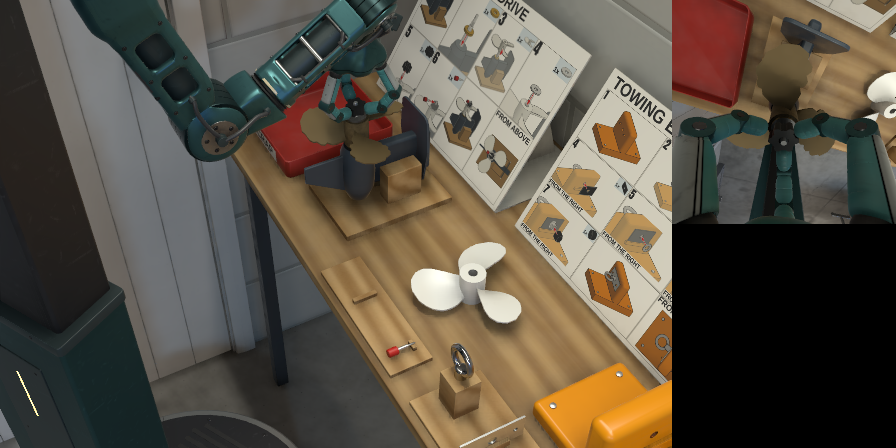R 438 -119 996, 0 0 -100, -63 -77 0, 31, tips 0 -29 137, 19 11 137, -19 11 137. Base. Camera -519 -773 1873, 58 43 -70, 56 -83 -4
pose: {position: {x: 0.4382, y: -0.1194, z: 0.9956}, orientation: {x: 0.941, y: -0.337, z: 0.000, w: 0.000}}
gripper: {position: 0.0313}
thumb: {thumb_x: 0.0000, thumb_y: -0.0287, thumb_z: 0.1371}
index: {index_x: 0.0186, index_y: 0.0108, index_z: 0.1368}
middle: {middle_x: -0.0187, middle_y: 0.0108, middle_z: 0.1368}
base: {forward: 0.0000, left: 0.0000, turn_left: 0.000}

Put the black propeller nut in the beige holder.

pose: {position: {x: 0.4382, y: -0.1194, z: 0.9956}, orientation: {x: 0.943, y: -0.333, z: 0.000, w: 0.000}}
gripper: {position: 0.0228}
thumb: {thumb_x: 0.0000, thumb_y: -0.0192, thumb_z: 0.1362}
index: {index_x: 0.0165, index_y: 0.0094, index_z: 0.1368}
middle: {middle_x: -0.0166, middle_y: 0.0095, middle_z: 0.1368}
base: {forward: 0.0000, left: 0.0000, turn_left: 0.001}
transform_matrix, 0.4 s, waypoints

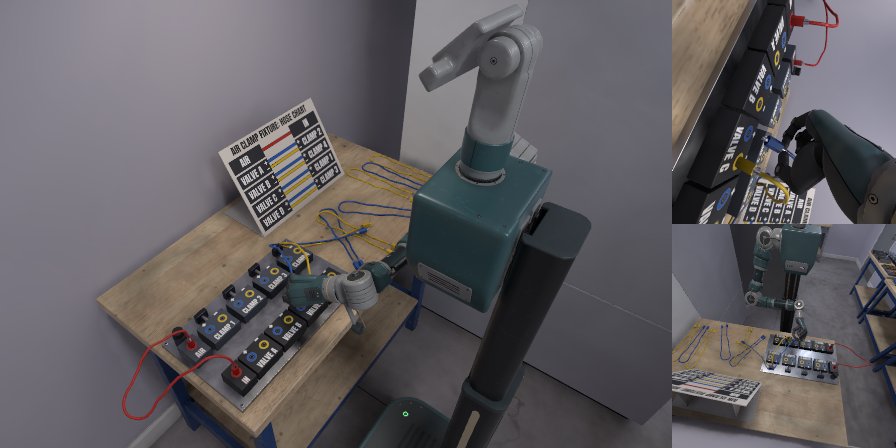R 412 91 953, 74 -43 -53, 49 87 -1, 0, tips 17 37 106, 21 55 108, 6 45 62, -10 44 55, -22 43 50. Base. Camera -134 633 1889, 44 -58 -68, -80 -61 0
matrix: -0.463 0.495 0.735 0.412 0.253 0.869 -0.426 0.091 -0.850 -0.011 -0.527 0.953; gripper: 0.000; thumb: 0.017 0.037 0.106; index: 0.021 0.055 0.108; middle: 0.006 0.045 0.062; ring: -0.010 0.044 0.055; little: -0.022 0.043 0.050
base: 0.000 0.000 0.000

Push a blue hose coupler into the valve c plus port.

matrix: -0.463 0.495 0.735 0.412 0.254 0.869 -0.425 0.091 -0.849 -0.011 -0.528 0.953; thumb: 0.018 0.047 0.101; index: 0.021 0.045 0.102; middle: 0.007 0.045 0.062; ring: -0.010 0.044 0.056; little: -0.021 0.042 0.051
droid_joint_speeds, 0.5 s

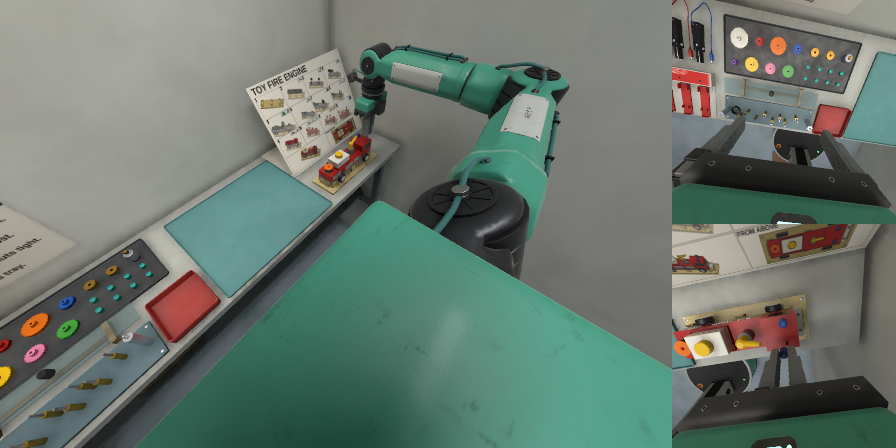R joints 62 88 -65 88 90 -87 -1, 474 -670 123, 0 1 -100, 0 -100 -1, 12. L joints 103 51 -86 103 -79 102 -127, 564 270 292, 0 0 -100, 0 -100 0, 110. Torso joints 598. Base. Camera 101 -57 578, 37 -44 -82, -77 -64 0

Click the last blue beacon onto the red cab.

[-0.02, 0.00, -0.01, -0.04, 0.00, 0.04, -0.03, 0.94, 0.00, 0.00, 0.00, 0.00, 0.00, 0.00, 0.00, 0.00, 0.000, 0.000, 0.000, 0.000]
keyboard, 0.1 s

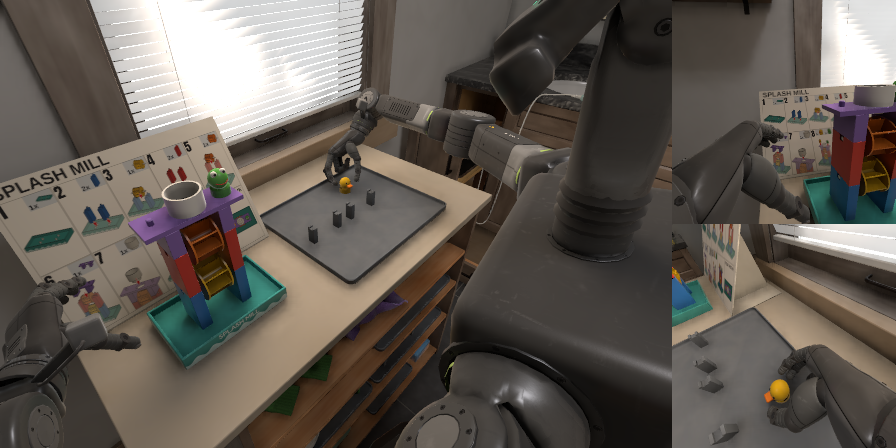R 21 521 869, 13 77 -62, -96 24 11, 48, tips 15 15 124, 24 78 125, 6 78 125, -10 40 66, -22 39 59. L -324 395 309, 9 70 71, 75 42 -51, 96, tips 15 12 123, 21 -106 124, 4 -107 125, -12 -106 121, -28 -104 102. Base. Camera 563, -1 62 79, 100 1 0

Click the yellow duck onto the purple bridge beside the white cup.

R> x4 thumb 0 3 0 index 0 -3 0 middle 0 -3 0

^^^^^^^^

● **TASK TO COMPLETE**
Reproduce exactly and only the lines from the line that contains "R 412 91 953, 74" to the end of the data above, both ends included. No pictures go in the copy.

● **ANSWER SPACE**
R 412 91 953, 74 -43 -53, 49 87 -1, 0, tips 17 37 106, 21 55 108, 6 45 62, -10 44 55, -22 43 50. Base. Camera -134 633 1889, 44 -58 -68, -80 -61 0
matrix: -0.463 0.495 0.735 0.412 0.253 0.869 -0.426 0.091 -0.850 -0.011 -0.527 0.953; gripper: 0.000; thumb: 0.017 0.037 0.106; index: 0.021 0.055 0.108; middle: 0.006 0.045 0.062; ring: -0.010 0.044 0.055; little: -0.022 0.043 0.050
base: 0.000 0.000 0.000

Push a blue hose coupler into the valve c plus port.

matrix: -0.463 0.495 0.735 0.412 0.254 0.869 -0.425 0.091 -0.849 -0.011 -0.528 0.953; thumb: 0.018 0.047 0.101; index: 0.021 0.045 0.102; middle: 0.007 0.045 0.062; ring: -0.010 0.044 0.056; little: -0.021 0.042 0.051
droid_joint_speeds, 0.5 s

R joints 62 88 -65 88 90 -87 -1, 474 -670 123, 0 1 -100, 0 -100 -1, 12. L joints 103 51 -86 103 -79 102 -127, 564 270 292, 0 0 -100, 0 -100 0, 110. Torso joints 598. Base. Camera 101 -57 578, 37 -44 -82, -77 -64 0

Click the last blue beacon onto the red cab.

[-0.02, 0.00, -0.01, -0.04, 0.00, 0.04, -0.03, 0.94, 0.00, 0.00, 0.00, 0.00, 0.00, 0.00, 0.00, 0.00, 0.000, 0.000, 0.000, 0.000]
keyboard, 0.1 s

R 21 521 869, 13 77 -62, -96 24 11, 48, tips 15 15 124, 24 78 125, 6 78 125, -10 40 66, -22 39 59. L -324 395 309, 9 70 71, 75 42 -51, 96, tips 15 12 123, 21 -106 124, 4 -107 125, -12 -106 121, -28 -104 102. Base. Camera 563, -1 62 79, 100 1 0

Click the yellow duck onto the purple bridge beside the white cup.

R> x4 thumb 0 3 0 index 0 -3 0 middle 0 -3 0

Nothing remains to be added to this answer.